Key Highlights:
Here’s a concise HTML-formatted summary of the article in 3-5 bullet points:
- Staleness Issue: Kubernetes controllers may act incorrectly due to outdated cache data, leading to delayed or incorrect actions.
- Kubernetes 1.36 Improvements: Introduces new features to mitigate staleness, including atomic FIFO processing in client-go and staleness checks in key controllers (DaemonSet, StatefulSet, ReplicaSet, Job).
- New Capabilities: Controllers now check cache resource versions before acting, ensuring they have the latest cluster state information.
- Observability Enhancements: New metrics (
stale_sync_skips_total,store_resource_version) help monitor controller health and cache staleness. - Future Plans: Expanding these features to more controllers and integrating with controller-runtime for broader adoption.
Here’s a rewritten version of your article with improved clarity, structure, and readability while maintaining the original meaning:
Staleness in Kubernetes controllers is a common but often overlooked issue that can lead to unexpected behavior.
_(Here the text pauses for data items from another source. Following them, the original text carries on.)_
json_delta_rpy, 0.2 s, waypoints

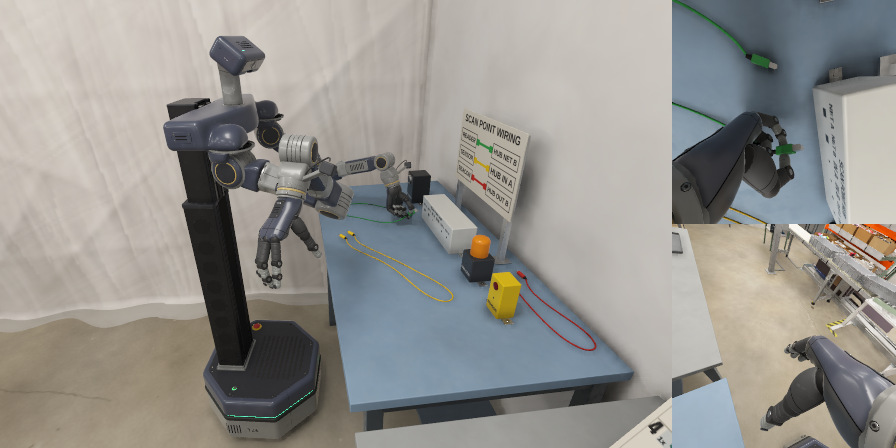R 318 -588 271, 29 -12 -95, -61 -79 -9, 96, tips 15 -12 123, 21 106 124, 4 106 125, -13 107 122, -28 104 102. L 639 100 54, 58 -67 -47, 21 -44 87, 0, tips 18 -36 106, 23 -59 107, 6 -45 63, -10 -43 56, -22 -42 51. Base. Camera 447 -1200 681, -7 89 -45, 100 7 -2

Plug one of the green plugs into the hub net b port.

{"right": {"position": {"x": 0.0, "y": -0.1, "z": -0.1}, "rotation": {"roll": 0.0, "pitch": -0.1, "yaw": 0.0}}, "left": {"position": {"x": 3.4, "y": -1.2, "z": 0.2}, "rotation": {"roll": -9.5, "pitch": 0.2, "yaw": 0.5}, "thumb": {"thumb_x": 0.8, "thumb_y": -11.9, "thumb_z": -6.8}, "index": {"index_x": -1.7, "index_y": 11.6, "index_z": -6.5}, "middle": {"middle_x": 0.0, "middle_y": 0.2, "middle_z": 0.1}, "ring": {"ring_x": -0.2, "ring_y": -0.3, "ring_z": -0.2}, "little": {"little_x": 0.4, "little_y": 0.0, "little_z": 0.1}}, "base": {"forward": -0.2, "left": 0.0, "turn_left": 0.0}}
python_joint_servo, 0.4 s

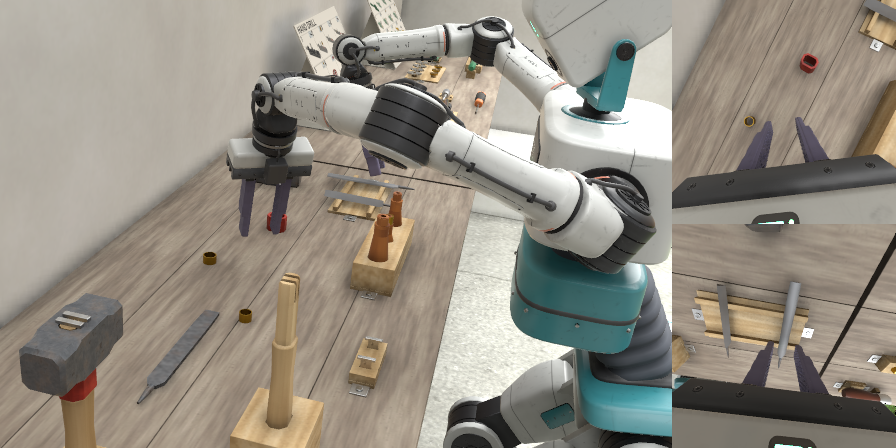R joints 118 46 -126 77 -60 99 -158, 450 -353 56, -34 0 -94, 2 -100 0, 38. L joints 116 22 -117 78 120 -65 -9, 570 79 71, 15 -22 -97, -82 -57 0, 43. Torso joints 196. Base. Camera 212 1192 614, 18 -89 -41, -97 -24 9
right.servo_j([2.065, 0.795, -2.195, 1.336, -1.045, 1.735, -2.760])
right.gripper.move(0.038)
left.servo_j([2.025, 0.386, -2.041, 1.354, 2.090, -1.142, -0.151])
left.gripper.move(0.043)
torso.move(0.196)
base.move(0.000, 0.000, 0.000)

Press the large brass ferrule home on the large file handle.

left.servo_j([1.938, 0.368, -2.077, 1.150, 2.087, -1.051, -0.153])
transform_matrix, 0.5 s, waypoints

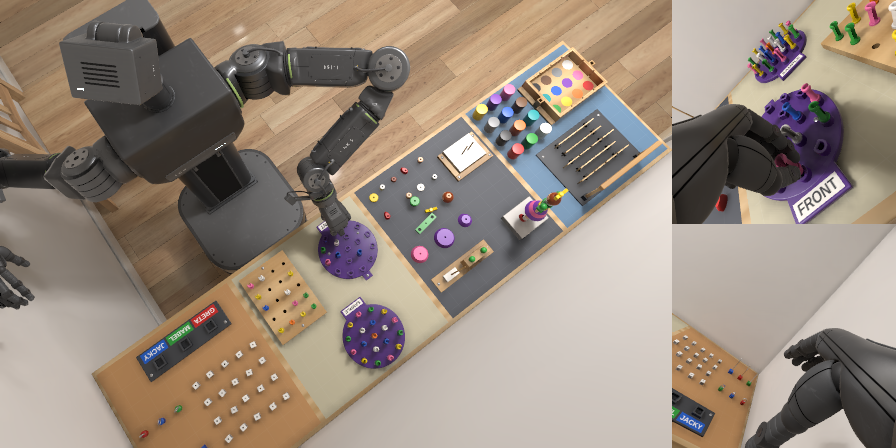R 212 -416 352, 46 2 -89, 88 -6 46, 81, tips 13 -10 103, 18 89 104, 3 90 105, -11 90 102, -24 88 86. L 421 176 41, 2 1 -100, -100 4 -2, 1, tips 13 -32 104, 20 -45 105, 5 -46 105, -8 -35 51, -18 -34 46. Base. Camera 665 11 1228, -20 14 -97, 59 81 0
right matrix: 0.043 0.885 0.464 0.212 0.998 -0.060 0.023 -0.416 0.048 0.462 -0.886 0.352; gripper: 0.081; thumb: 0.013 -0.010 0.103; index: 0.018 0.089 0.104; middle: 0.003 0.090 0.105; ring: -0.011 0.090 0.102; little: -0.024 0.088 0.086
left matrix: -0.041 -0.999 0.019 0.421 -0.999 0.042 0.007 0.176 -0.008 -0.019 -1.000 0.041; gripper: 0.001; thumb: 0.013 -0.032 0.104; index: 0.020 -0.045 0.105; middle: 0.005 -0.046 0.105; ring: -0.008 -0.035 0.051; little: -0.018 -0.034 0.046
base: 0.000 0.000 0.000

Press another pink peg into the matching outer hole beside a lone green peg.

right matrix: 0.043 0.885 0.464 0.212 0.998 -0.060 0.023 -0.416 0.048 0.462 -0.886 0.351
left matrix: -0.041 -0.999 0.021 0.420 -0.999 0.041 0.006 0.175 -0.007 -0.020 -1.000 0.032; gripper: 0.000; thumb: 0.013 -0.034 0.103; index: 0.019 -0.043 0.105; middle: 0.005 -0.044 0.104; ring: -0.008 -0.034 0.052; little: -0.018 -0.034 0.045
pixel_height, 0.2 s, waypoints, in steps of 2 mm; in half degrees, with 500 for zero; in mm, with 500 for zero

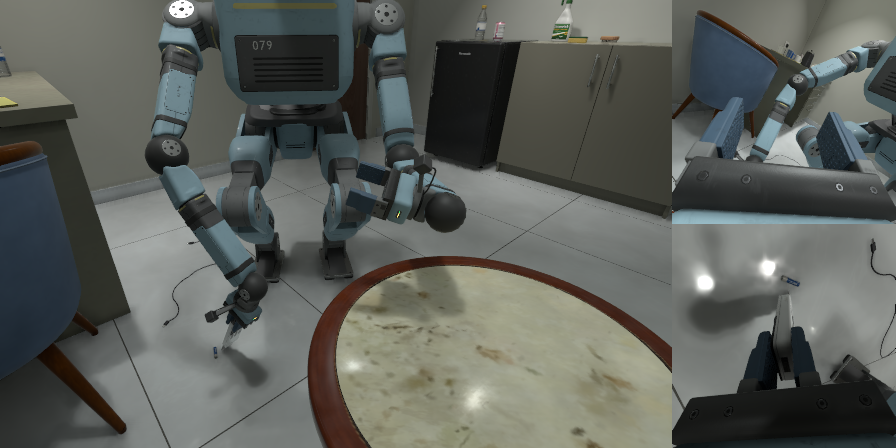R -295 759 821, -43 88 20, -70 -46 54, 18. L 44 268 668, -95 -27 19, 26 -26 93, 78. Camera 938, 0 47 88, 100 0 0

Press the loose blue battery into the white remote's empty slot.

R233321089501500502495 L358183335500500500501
Many controller authors only realize the problem after it’s too late—when a production controller takes incorrect action due to outdated assumptions. Staleness can manifest in several ways: controllers acting on stale data, failing to act when they should, or delaying actions unnecessarily. The good news? Kubernetes v1.36 introduces new features to help mitigate these issues while improving observability into controller behavior.
What Is Staleness?
Staleness occurs when a controller’s internal cache holds an outdated view of the cluster state. To optimize performance, controllers maintain a local cache populated by watching the Kubernetes API server for relevant object changes. When a controller needs to act, it first checks this cache. If the data is stale, it refreshes through a process called reconciliation.
However, certain scenarios can leave the cache outdated. For example:
- After a controller restart, it must rebuild its cache, leaving it temporarily unable to act.
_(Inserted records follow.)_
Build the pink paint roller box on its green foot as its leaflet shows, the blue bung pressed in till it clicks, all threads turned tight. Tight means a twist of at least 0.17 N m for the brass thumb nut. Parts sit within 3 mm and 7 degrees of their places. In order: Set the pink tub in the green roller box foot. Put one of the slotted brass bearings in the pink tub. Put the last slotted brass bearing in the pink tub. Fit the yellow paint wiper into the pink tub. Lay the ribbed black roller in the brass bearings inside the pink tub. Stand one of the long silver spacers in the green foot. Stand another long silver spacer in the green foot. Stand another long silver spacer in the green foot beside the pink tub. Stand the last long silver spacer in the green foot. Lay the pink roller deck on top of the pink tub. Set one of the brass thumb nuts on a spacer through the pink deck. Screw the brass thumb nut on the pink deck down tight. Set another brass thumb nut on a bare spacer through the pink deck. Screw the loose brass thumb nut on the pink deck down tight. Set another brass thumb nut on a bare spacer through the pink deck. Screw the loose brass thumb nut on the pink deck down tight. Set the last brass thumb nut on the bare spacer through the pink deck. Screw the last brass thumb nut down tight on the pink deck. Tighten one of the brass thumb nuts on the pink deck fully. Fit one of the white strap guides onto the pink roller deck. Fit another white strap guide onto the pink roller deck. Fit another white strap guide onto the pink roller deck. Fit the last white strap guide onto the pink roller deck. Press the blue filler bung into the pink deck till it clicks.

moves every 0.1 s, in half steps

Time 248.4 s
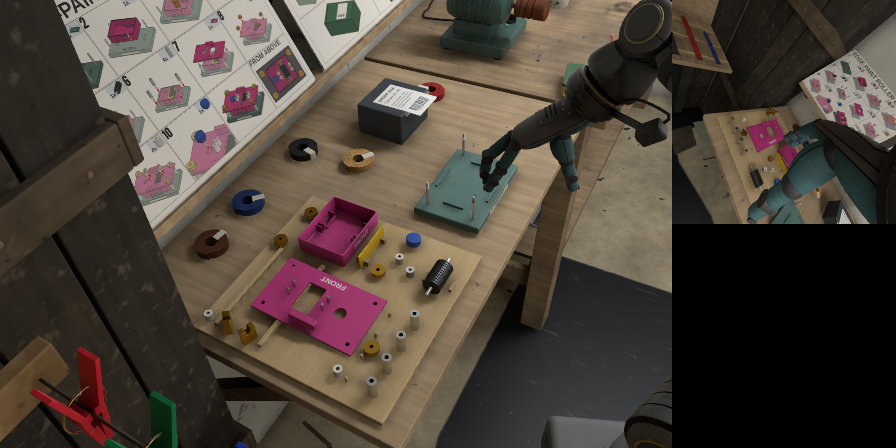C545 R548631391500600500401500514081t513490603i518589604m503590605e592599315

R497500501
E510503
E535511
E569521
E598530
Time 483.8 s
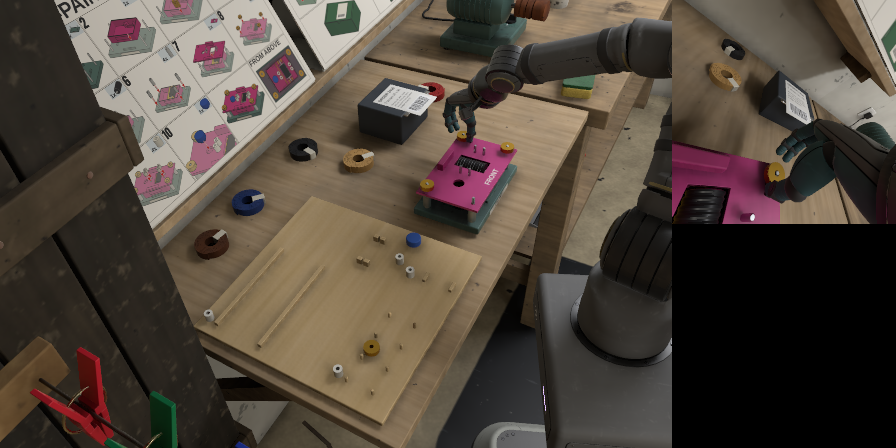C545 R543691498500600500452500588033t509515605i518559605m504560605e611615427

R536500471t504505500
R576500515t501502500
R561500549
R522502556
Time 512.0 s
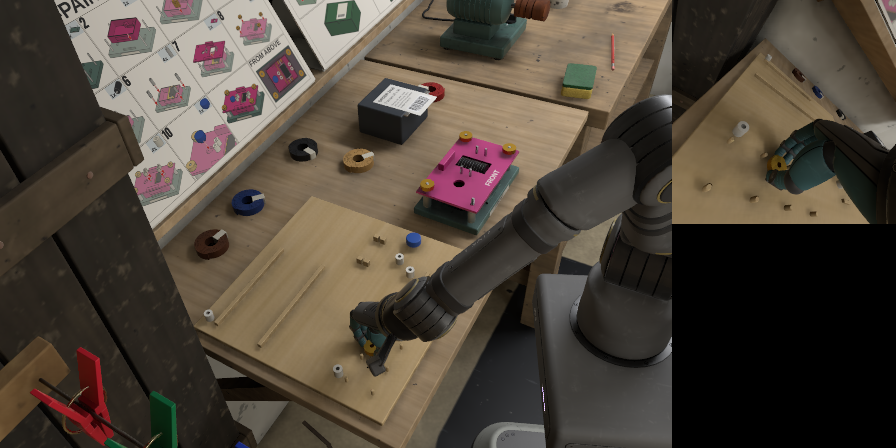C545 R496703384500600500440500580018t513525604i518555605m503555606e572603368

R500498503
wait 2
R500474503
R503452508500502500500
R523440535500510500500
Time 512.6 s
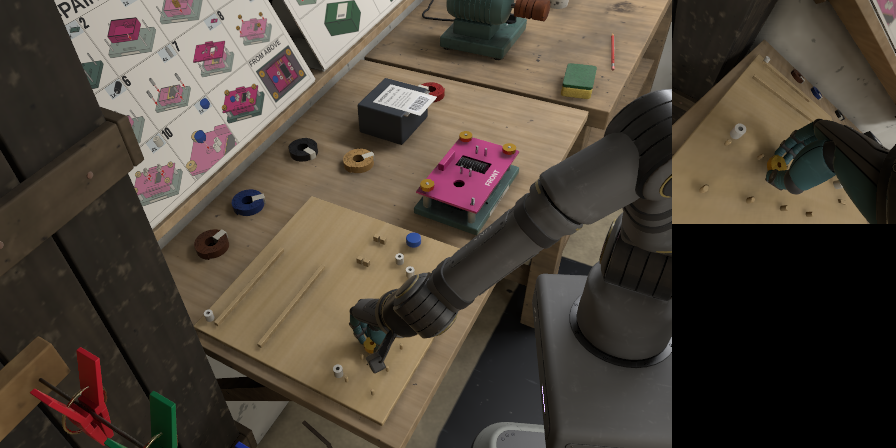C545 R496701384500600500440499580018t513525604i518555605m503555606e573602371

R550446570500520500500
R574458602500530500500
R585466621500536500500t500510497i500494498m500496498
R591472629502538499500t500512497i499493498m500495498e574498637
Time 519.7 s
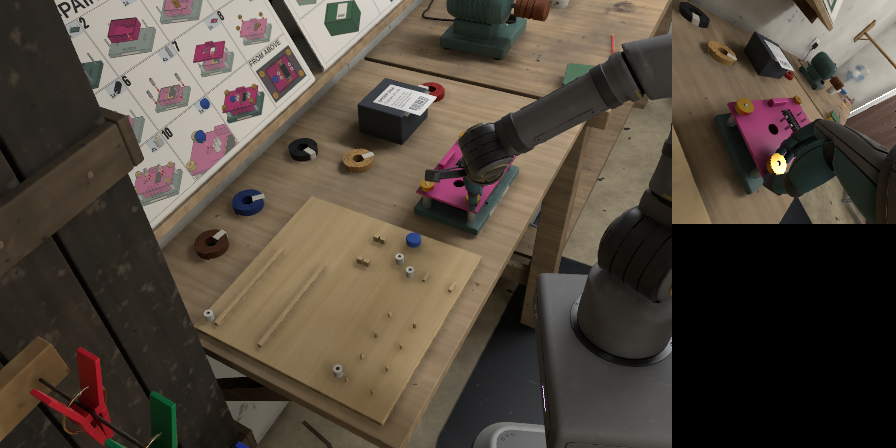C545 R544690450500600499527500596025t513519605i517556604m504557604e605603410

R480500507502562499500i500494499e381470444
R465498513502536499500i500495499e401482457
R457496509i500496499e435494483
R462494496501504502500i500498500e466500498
- If the API server goes down, the cache won’t update, potentially causing missed actions.
These are just a few cases where staleness can creep in.
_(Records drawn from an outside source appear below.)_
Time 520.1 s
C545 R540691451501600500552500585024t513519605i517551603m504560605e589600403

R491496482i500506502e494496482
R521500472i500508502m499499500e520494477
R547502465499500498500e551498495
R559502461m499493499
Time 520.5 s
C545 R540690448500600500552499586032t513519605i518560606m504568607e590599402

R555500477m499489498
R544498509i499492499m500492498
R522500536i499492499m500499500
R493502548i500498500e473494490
What’s New in Kubernetes 1.36
Version 1.36 brings improvements to both client-go and key controllers in kube-controller-manager, leveraging these client-go enhancements.
Client-Go Improvements
The update introduces atomic FIFO processing (enabled via the AtomicFIFO feature gate), building on the existing FIFO queue implementation. This ensures the queue remains consistent even when processing batched operations—like the initial object list an informer uses to populate its cache. Previously, events were processed in arrival order, which could lead to cache inconsistencies.
With this change, client-go users can now verify cache freshness using the new LastStoreSyncResourceVersion() function in the Store interface. This serves as the foundation for staleness mitigation in kube-controller-manager.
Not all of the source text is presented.